Тот случай я и сама хорошо помню. Мне было лет десять. Мама приехала меня забрать, но бабушка не отпускала. Говорила: «Хватит таскать ребенка, оставь ее уже в покое».
– Она говорит по-осетински лучше, чем по-русски! – возмутилась мама, имея в виду мое дальнейшее образование.
– Ой, можно подумать, что в том месте, куда ты ее забрать хочешь, все по-русски говорят! – не задержалась с ответом бабушка.
– Ну, не все и не по-русски, – пожала плечами мама.
– Оставь ребенка в покое! Пусть говорит по-осетински, чтоб она была здорова и счастлива! – закричала бабушка. – Ты тоже знаешь этот прекрасный язык, если вдруг забыла!
– Мама, я забыла! Клянусь тебе! Так старалась, что совсем забыла! Ни одного слова не помню! – закричала мама в ответ, и это было правдой лишь во второй части. Всеми силами она вытравляла из себя село, в котором росла, и язык, который считался вторым родным. Мама не только говорила, но и писала, и читала по-осетински. Но она в рекордные сроки избавилась от акцента, особенностей интонирования – всего того, что могло выдать в ней приезжую, «лимиту», которой она считалась, когда сбежала из села в Москву.
– Уйди сейчас, у меня сердце болит! Лучше бы ты не приезжала! – кричала бабушка.
Бабушка ушла в редакцию, где всегда пряталась от скандалов и лечила нервы, отстукивая на механической пишущей машинке заметку в номер – лишь работа ее успокаивала.

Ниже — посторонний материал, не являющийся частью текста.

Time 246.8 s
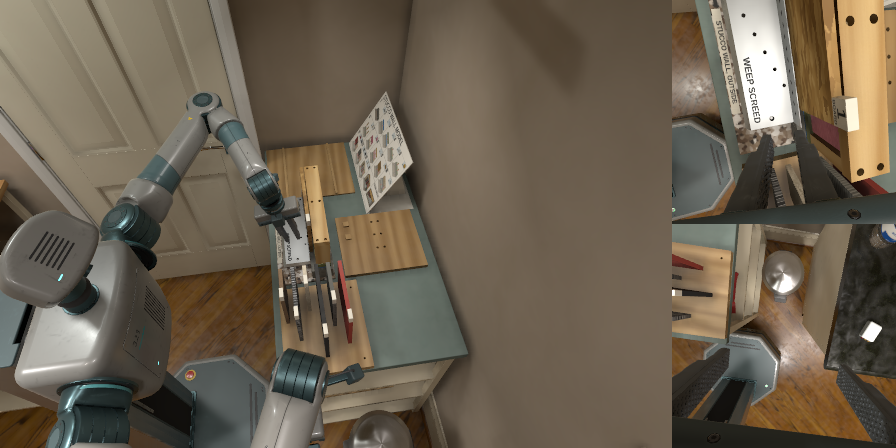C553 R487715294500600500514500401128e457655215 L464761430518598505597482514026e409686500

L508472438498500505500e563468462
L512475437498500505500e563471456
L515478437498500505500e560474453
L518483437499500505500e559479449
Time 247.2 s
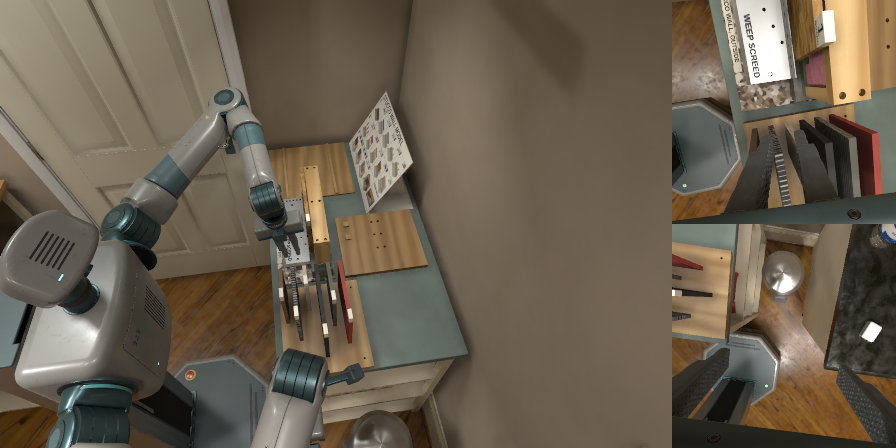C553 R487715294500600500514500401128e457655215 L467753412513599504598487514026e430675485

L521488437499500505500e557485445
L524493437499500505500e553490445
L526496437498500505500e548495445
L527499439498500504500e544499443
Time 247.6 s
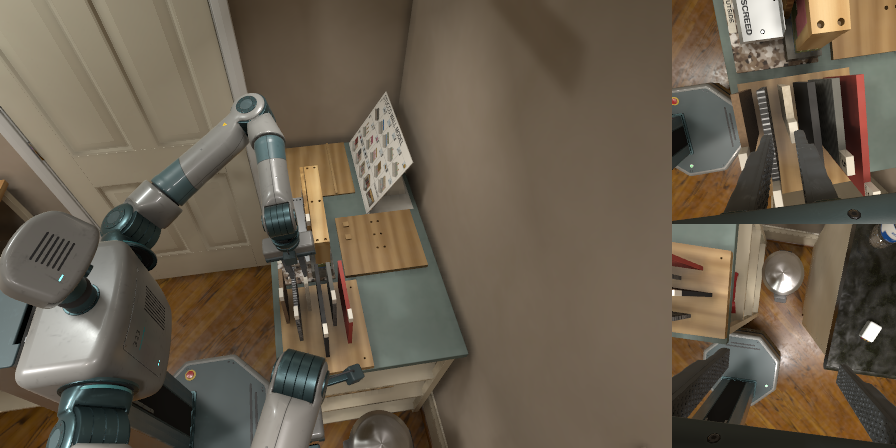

К маме зашла ее давняя подруга Ирочка. Ее все звали Ирочка-горбатая, потому что у нее действительно был небольшой горб, одна нога короче другой – следствие родовой травмы и перенесенного в детстве полиомиелита. С моей мамой они дружили с детства. Ирочка-горбатая работала в детском саду и подрабатывала шитьем на заказ.